The tutorial states that (slightly rephrased but tried to keep the same meaning)

the second term must be identically zero (otherwise an infinitesimal fluid element would acquire an absurdly large angular velocity)

from

Assuming that point $O$ lies within the fluid element, and taking the limit $V \rightarrow 0$ in which the $F_i$, $\sigma_{ij}$, and $\frac{\partial \sigma_{ij}}{\partial x_j}$ are all approximately constant across the element, we deduce that the first, second, and third terms on the right-hand side of the above equation scale as $V^{4/3}, V, V^{4/3}$, respectively (since $x \sim V^{1/3}$). Now, according to Newtonian dynamics, the $i-component$ of the total torque acting on the fluid element is equal to the $i-component$ of the rate of change of its net angular momentum about $O$. Assuming that the linear acceleration of the fluid is approximately constant across the element, we deduce that the rate of change of its angular momentum scales as $V^{4/3}$(since the net linear acceleration scales as $V$, so the net rate of change of angular momentum scales as $xV$, and $x \sim V^{1/3}$). Hence, it is clear that the rotational equation of motion of a fluid element, surrounding a general point $O$, becomes completely dominated by the second term. It follows that the second term must be identically zero (otherwise an infinitesimal fluid element would acquire an absurdly large angular velocity)

where "the second term" means $\int_V \epsilon_{ijk} \cdot \sigma_{kj} \cdot dV$ in (*).

It's not obvious to me why "the second term" doesn't approximate $0$ when $V \rightarrow 0$ but instead induces absurdly large angular velocity as it "scales as $V$ and $V \rightarrow 0$".
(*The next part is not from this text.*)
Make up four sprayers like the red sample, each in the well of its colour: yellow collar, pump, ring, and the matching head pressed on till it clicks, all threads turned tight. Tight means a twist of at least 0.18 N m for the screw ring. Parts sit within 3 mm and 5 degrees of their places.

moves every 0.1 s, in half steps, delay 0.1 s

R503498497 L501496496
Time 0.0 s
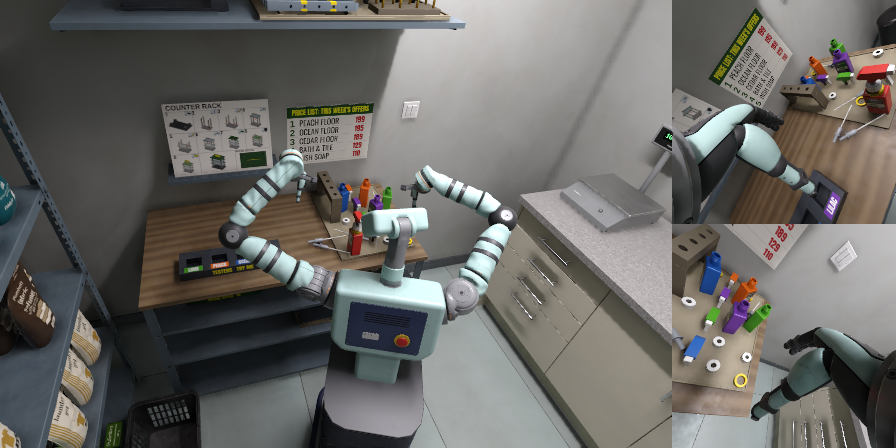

I understand that it's worth considering $V \ll 1$ thus $V \gg V^{4/3}$ but this is not convincing enough for me to take "the second term" to $0$ and yield the symmetry of $\sigma_{ij}$. For example, I could argue that even if the $x_j$ factor satisfies $x_j \ll 1$, i.e. fluid element very close to point $O$, in the first and third terms, it only makes the first and third terms "small" but NOT necessarily makes the second term "large" especially when $V \rightarrow 0$.

 

[Orodruin]

The first and third term cancel each other due to force equilibrium.

 

[genxium]

Hi @Orodruin, sorry for the late response, I spent sometime reading the following chapters in the same tutorial and found that I still have problems in understanding this question.

Would you please explain or show some reference for

The first and third term cancel each other due to force equilibrium.

Why is the 1st term having such strong relationship with the 3rd one? In my understanding they're independent to each other (like, having different "origins"? I can't define this well at the moment) and they're just added together in equation (*).

Moreover how is your answer related to that "the 2nd term must be identically zero"?

 

[Orodruin]

Just like for any equilibrium, you need to have force as well as moment equilibrium for any small volume. You are currently working with the moment equilibrium and so you are writing down the moment acting on a small volume. The corresponding argumentation for the force equilibrium will give you $F_i + \partial_j \sigma_{ij} = 0$ and therefore your first and third terms will cancel out.

Requiring moment equilibrium then is giving that the second term is zero. This must be true for any volume and therefore the integrand must be zero.

 

[genxium]

Is "moment equilibrium" required implicitly in equation (*)? I'm afraid this is the essential point by which I'm confused :)

To my understanding by equation (*) I'm looking at the $i-th$ component of torque of a "fluid element" wrt a "might be randomly chosen" axis $O$, and this "fluid element" is NOT EXPLICITLY REQUIRED to be static in this chapter (in fact, static fluid is discussed right in the following chapter: http://farside.ph.utexas.edu/teaching/336L/Fluidhtml/node10.html).

It's reasonable that the "fluid element" is not static but it's also required to match some kind of "equilibrium conditions", e.g. what you mentioned above, however this is not quite obvious to me. Would you mind explaining more explicitly? Is there any constraint on choosing the axis?

Btw, did you mean $F_i + \frac{\partial \sigma_{ij}}{\partial x_i} dV = 0$ by force equilibrium? The units would match in this way and it makes sense to me.